What does brain research tell us? Óscar Herreras, an experimental and computational neurophysiologist at the CSIC’s Cajal Institute, warns us that some relevant aspects of this issue are better studied experimentally than others. “The experimental models are deficient in some cases and do not exist in others,” he says. “There is a lot of work in cognitive psychology and psychiatry with which physiologists take precautions, because very often their subjects of study are not scientifically objective.”

For example, people often talk about the relationship between boredom and creativity, but this must be considered an urban myth for now. “As a quantifiable object, boredom is slippery,” says Herreras. “It would be more appropriate to talk about lack of activity, rate of activity or interest in activity, but even this is totally personal, since everyone gets bored with different things. We all know someone who gets stressed at home and frees up at work, there is everything”.

The neuroscientist continues: “When you are attending to specific tasks, such as those at work, you use the brain pathways and structures involved in attention, with strong activation of the sensory organs and nuclei and the thalamo-cortical axis. When external activity ceases, the sensory cortex greatly decreases its electrical activity, but the cortex has many areas and the activity continues in them, even more than before.”

Herreras refers to the areas of the cortex or cerebral cortex, where the circuits that encode concepts and abstractions reside, whose joint reactivation gives rise to creativity, or the generation of new ideas. “That’s why you feel like you think more and better when you’re not doing tasks that require your attention, those that put the sensory cortex to work. But from there to considering boredom as something good, or positive, or therapeutic, is taking a leap to voluntarism.”

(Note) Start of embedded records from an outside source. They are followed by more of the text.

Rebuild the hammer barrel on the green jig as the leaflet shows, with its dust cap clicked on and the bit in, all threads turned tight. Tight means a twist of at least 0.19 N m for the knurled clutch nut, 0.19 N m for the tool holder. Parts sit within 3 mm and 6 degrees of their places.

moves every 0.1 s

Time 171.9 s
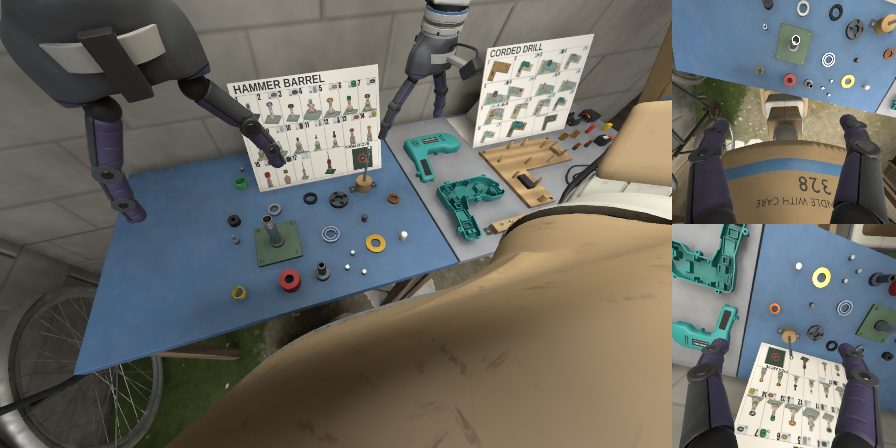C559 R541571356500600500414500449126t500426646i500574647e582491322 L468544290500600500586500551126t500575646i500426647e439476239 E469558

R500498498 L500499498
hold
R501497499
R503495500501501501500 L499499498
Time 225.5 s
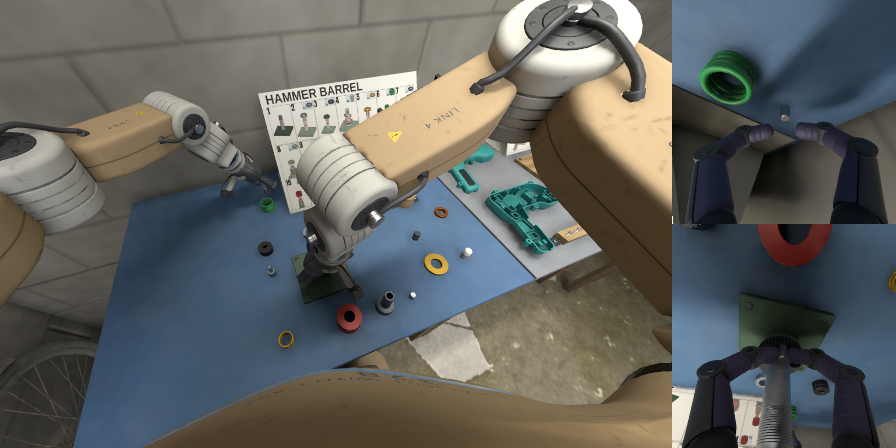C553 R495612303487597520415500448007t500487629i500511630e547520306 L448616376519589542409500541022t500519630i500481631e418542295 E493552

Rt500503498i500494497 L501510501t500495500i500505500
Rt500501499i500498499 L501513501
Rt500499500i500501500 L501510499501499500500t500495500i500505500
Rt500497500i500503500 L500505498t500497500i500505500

The Cajal scientist cites one of his favorite sayings: The devil, when he doesn’t know what to do, kills flies with his tail. “There are people who have creative ideas and others who will have ideas, or nonsense, or simply fall asleep. It depends on what is in those circuits of your frontal cortex and other associative areas, that is, on your previous life experiences. This human variability explains why experimental psychology studies are often weighed down by all kinds of divergences. The diversity not only of character, but also of vital and economic conditions, is recorded, or encoded, in the geometry of the circuits of the cortex, what neuroscientists call the connectome.

We have already seen that there are people with a dynamic lifestyle who become stressed when they stop working, and Herreras emphasizes this: “Boredom, leisure, forced or prolonged rest, can be very stressful and, of course, nothing positive”.

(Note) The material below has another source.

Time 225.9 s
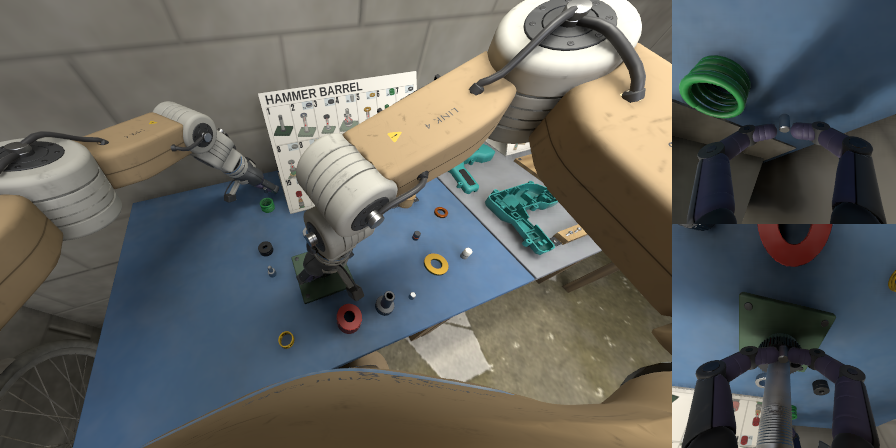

Will doctors end up prescribing rest instead of painkillers? Herreras does not see this as unreasonable, and explains that a current current of thought holds that slow neurodegenerative diseases, such as Alzheimer’s and Parkinson’s, can be caused by chronic inflammation of the brain. And that neuroinflammation is due at least in part to the electrical activity of neurons. Therefore, excessive activity in certain areas, precisely those that process specific tasks, requires a high supply of oxygen and, therefore, blood.

“In the metabolic transfer between blood vessels, glial cells and neurons, many neuroactive agents appear, such as cytokines, and some of them are toxic that must be eliminated continuously, and that contribute to brain inflammation. The cessation of activity will be beneficial in this sense.”

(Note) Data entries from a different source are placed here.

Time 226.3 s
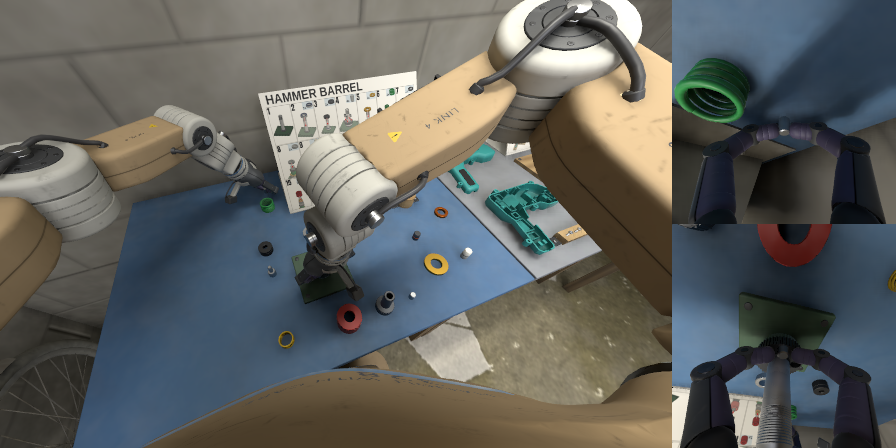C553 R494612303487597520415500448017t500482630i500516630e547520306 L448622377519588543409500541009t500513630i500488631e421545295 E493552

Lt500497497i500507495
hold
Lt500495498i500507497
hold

By the way, the recovery of the metabolism and the active circuits that are formed during daily activity requires sleep, which returns us to one of the basic topics that we saw at the beginning of the article. A viable hypothesis is that demanding day-to-day tasks break the bank by reaching levels of cytokines and inflammation that sleep does not have time to correct, especially if you sleep little, badly or both. It is possible, only possible, that the work excesses end up paying then as a slow and cumulative neuronal degeneration. But in science, hypotheses only serve to prove or disprove them, and while that arrives, reliable advice cannot be given to the population. Distrust shamans and happy holidays.